OHDSI · azimov · May 1, 2026 · May 1, 2026
diff --git a/.gitignore b/.gitignore
@@ -176,3 +176,6 @@ examples/*.json
 debug_app/.gemini_cache/
 debug_app/user_overrides.json
 debug_app/test_results.json
+
+.test_baseline.json
+.test_final.json
diff --git a/circe/api.py b/circe/api.py
@@ -17,6 +17,7 @@
     CohortExpressionQueryBuilder,
     MarkdownRender,
 )
+from .cohortdefinition.yaml_utils import snake_case_dict_to_cohort_expression
 from .vocabulary.concept import ConceptSet
 
 if TYPE_CHECKING:
@@ -80,6 +81,37 @@ def cohort_expression_from_json(json_str: str) -> CohortExpression:
         raise ValueError(f"Invalid cohort expression JSON: {str(e)}") from e
 
 
+def cohort_expression_from_yaml(yaml_str: str) -> CohortExpression:
+    """Load a cohort expression from a YAML string.
+
+    Args:
+        yaml_str: YAML string containing the cohort definition with snake_case field names
+
+    Returns:
+        CohortExpression instance
+
+    Raises:
+        ValueError: If the YAML is invalid or doesn't conform to the schema
+
+    Example:
+        >>> yaml_str = '''
+        ... title: "My Cohort"
+        ... concept_sets: []
+        ... primary_criteria: {...}
+        ... '''
+        >>> expression = cohort_expression_from_yaml(yaml_str)
+    """
+    import yaml
+
+    try:
+        data = yaml.safe_load(yaml_str)
+        if data is None:
+            data = {}
+        return snake_case_dict_to_cohort_expression(data)
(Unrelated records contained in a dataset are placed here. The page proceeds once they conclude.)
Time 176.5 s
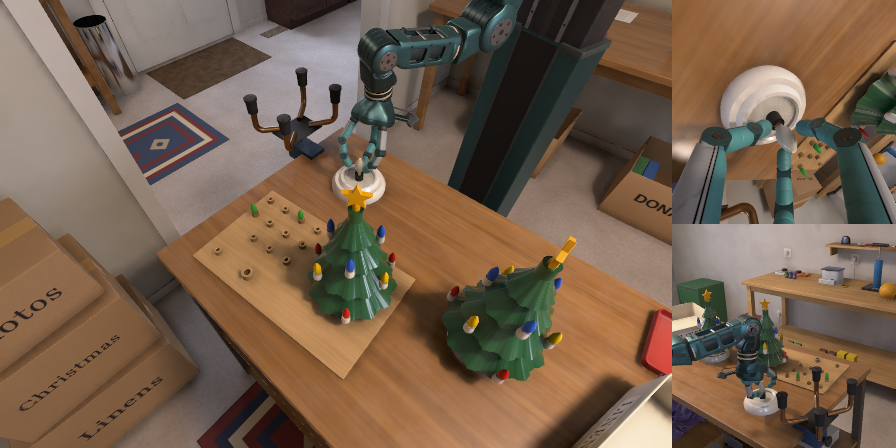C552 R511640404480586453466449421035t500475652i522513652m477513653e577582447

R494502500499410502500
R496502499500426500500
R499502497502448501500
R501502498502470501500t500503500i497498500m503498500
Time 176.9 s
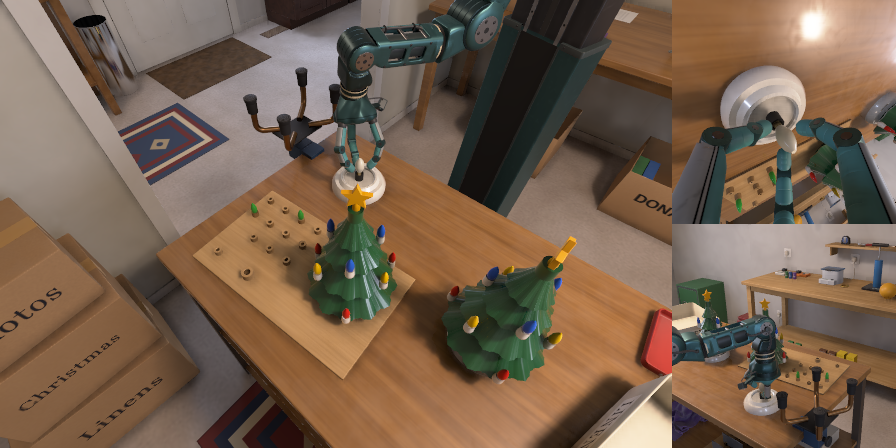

+    except Exception as e:
+        raise ValueError(f"Invalid cohort expression YAML: {str(e)}") from e
+
+
 def build_cohort_query(
     expression: CohortExpression,
     options: Optional[BuildExpressionQueryOptions] = None,

diff --git a/circe/cli.py b/circe/cli.py
@@ -8,9 +8,10 @@
 import sys
 from pathlib import Path
 
-from .api import build_cohort_query, cohort_expression_from_json, cohort_print_friendly
+from .api import build_cohort_query, cohort_print_friendly
 from .cohortdefinition import BuildExpressionQueryOptions
 from .cohortdefinition.code_generator import to_python_code
+from .io import load_expression
 
 
 def main():
@@ -24,12 +25,12 @@ def main():
 
     # Validate command
     validate_parser = subparsers.add_parser("validate", help="Validate a cohort definition")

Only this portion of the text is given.